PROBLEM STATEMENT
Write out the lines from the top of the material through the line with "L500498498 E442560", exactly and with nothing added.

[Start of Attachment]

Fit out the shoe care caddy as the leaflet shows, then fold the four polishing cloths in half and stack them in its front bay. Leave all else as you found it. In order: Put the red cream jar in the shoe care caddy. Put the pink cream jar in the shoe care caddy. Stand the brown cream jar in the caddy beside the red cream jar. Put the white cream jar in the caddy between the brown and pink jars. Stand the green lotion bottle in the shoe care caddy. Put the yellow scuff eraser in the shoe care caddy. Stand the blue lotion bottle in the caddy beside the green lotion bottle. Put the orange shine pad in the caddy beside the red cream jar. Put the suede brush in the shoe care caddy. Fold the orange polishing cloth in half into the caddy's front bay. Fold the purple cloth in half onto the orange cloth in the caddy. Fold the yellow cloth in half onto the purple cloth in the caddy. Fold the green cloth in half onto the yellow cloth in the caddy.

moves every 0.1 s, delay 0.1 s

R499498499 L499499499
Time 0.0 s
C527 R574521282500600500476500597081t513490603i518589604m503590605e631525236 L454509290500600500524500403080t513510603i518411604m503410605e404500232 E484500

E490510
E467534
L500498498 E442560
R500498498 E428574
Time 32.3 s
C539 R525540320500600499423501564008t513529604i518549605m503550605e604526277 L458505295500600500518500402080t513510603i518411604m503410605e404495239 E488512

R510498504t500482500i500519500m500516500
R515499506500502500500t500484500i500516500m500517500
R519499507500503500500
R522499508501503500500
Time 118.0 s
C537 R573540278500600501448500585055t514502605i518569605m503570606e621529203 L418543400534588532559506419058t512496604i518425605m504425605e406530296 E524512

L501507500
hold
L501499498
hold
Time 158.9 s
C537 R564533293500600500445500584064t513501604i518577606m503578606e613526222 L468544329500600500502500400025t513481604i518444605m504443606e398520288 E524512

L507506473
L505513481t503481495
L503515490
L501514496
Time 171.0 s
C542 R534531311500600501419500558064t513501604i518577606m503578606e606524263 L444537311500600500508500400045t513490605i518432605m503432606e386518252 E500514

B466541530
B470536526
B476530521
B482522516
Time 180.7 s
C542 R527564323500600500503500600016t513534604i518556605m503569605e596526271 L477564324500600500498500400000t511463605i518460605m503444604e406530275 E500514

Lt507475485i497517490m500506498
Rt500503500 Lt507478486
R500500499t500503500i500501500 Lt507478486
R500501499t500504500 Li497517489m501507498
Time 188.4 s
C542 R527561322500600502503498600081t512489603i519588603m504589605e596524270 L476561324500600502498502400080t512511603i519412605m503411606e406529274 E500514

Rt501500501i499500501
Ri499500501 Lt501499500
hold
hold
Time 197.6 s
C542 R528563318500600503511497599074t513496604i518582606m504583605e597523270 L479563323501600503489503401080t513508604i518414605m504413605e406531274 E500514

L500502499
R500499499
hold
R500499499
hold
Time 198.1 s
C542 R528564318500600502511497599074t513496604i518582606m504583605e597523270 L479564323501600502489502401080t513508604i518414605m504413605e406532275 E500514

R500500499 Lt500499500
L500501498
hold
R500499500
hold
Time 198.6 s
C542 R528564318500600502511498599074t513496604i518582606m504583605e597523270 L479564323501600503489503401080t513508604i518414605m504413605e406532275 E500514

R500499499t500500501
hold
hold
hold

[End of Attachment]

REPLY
Fit out the shoe care caddy as the leaflet shows, then fold the four polishing cloths in half and stack them in its front bay. Leave all else as you found it. In order: Put the red cream jar in the shoe care caddy. Put the pink cream jar in the shoe care caddy. Stand the brown cream jar in the caddy beside the red cream jar. Put the white cream jar in the caddy between the brown and pink jars. Stand the green lotion bottle in the shoe care caddy. Put the yellow scuff eraser in the shoe care caddy. Stand the blue lotion bottle in the caddy beside the green lotion bottle. Put the orange shine pad in the caddy beside the red cream jar. Put the suede brush in the shoe care caddy. Fold the orange polishing cloth in half into the caddy's front bay. Fold the purple cloth in half onto the orange cloth in the caddy. Fold the yellow cloth in half onto the purple cloth in the caddy. Fold the green cloth in half onto the yellow cloth in the caddy.

moves every 0.1 s, delay 0.1 s

R499498499 L499499499
Time 0.0 s
C527 R574521282500600500476500597081t513490603i518589604m503590605e631525236 L454509290500600500524500403080t513510603i518411604m503410605e404500232 E484500

E490510
E467534
L500498498 E442560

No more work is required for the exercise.